Question

1000 Genome genotypes for list of snps

1

Entering edit mode

10.0 years ago

Alexander Skates ▴ 370

I'm trying to download the genotypes from 1000 Genomes for a list of about 3,500 snps for all individuals of European descent (CEU+GBR+FIN+TSI+IBS). I was wondering if there was an easy way to do this for a given list of snps, or if I would have to resort to scripting, downloading the genotypes of each snp and merging them all together, or something similar.

Thanks!

1000 genome tabix genotype SNP vcftools • 3.7k views

ADD COMMENT • link updated 2.8 years ago by Ram 45k • written 10.0 years ago by Alexander Skates ▴ 370

0

Entering edit mode

Genotypes:

http://www.1000genomes.org/faq/can-i-get-genotypes-specific-individualpopulation-your-vcf-files

convert to plink ped/map format:

http://www.1000genomes.org/faq/can-i-convert-vcf-files-plinkped-format

and haplotypes:

http://www.1000genomes.org/faq/can-i-get-haplotype-data-1000-genomes-individuals

ADD REPLY • link 10.0 years ago by Jimbou ▴ 960

0

Entering edit mode

Sorry, I should have added that I know how to do this for individual snps, I was just wondering if there existed a tool that would do it for me en masse.

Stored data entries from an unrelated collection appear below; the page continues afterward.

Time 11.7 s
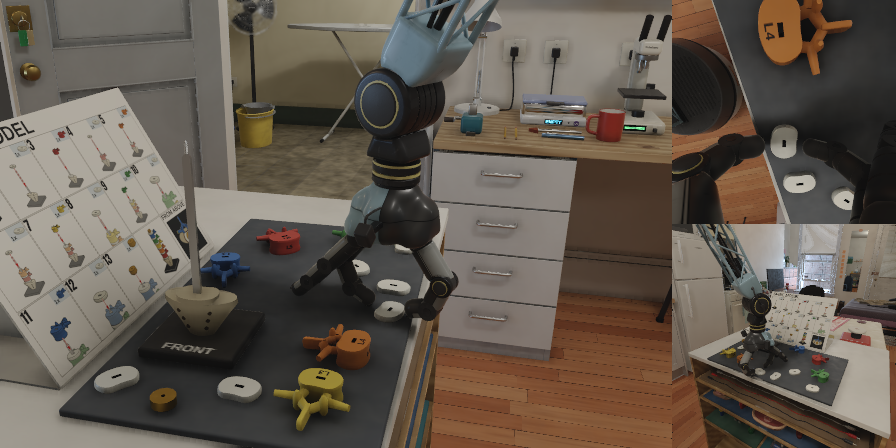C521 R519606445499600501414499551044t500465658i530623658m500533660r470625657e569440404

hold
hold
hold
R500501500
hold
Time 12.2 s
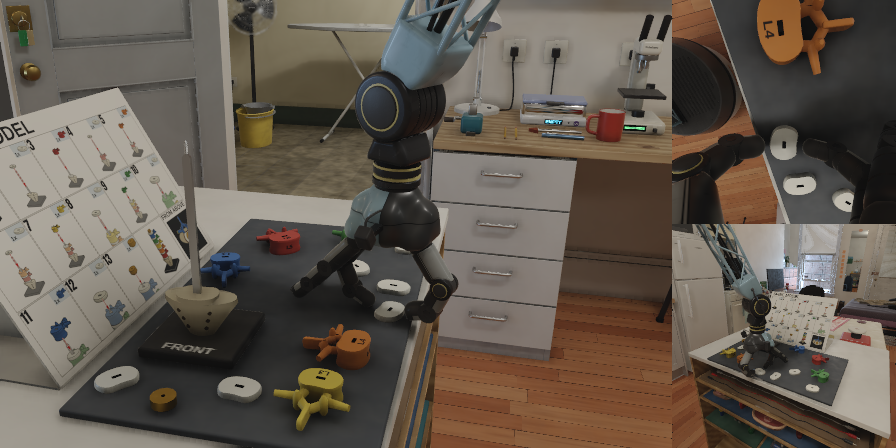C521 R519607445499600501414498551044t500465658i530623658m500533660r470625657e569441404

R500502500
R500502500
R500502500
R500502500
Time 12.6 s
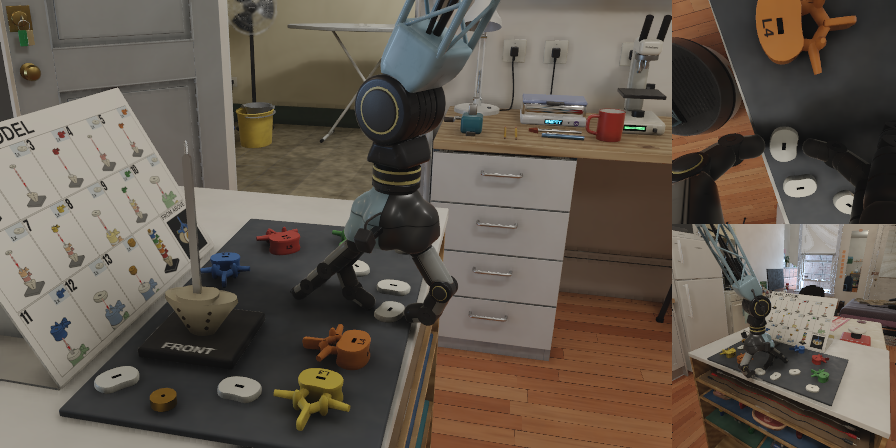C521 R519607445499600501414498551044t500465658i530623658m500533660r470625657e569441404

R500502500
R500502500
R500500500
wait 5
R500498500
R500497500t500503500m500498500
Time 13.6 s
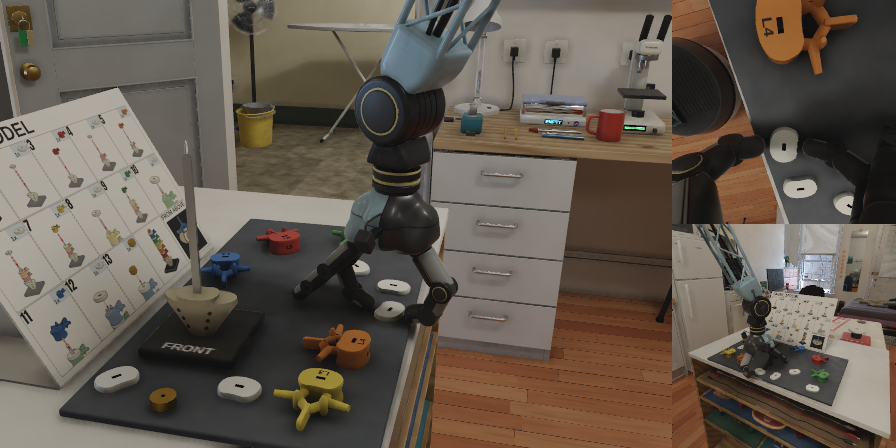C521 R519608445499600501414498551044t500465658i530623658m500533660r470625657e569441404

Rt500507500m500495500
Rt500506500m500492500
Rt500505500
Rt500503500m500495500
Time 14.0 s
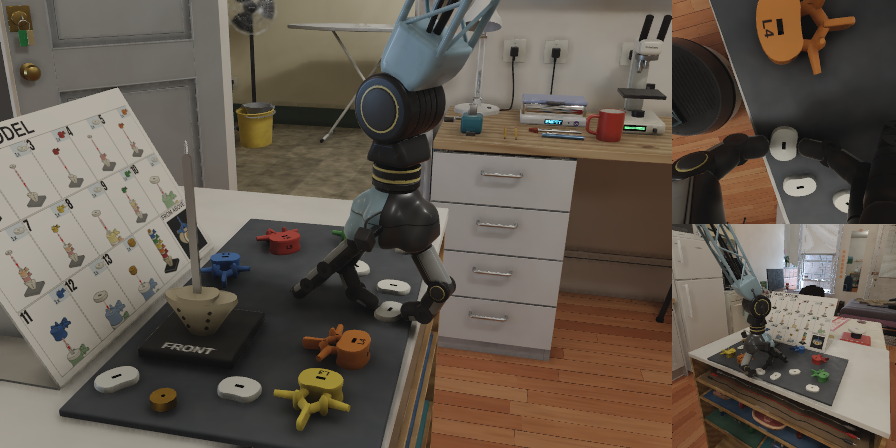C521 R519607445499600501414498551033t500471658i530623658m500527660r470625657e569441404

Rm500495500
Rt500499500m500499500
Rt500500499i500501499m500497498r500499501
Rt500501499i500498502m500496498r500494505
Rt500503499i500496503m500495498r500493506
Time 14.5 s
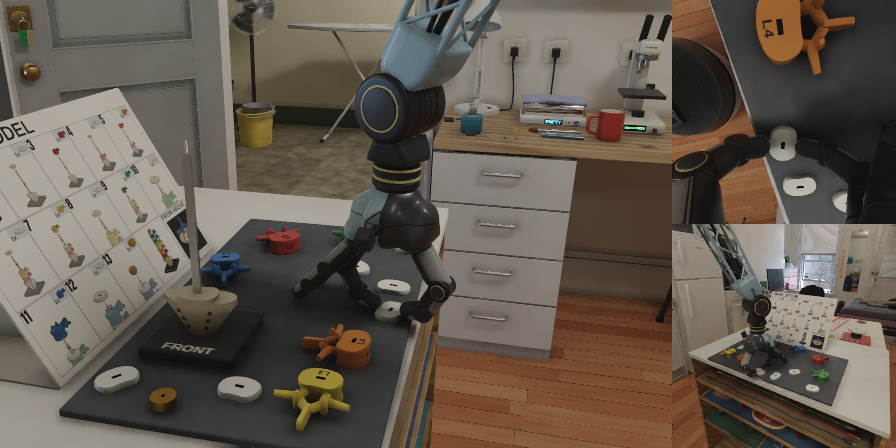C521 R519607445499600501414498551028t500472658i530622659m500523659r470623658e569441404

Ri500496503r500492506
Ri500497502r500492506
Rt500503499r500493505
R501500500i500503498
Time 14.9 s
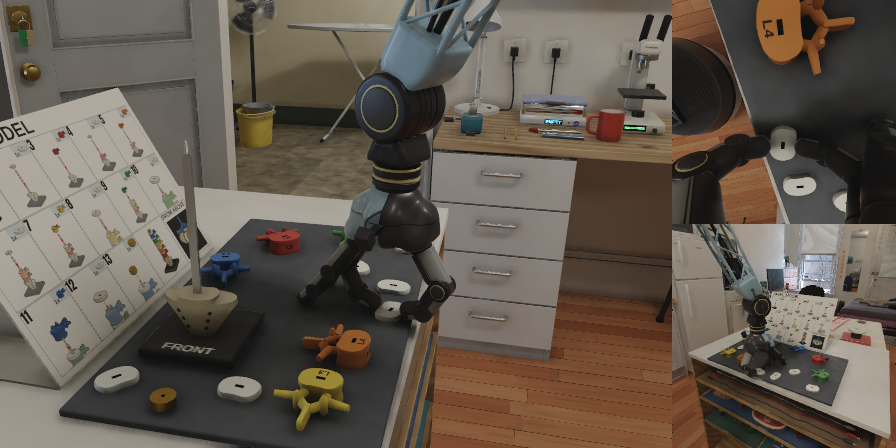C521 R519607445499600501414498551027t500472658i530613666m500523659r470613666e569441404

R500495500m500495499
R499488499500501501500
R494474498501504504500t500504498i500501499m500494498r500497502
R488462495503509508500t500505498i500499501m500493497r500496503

ADD REPLY • link 10.0 years ago by Alexander Skates ▴ 370

Ram · Answer 1 · 2015-04-10

Okay, so I have an idea of what needs to be done: I need to download a vcf for the region corresponding to each snp, I'm saving these all in a directory per chromosome, which I'm then intending to merge together using vcf-merge, and then each chromosome will be concatenated together using vcf-concat to form one file.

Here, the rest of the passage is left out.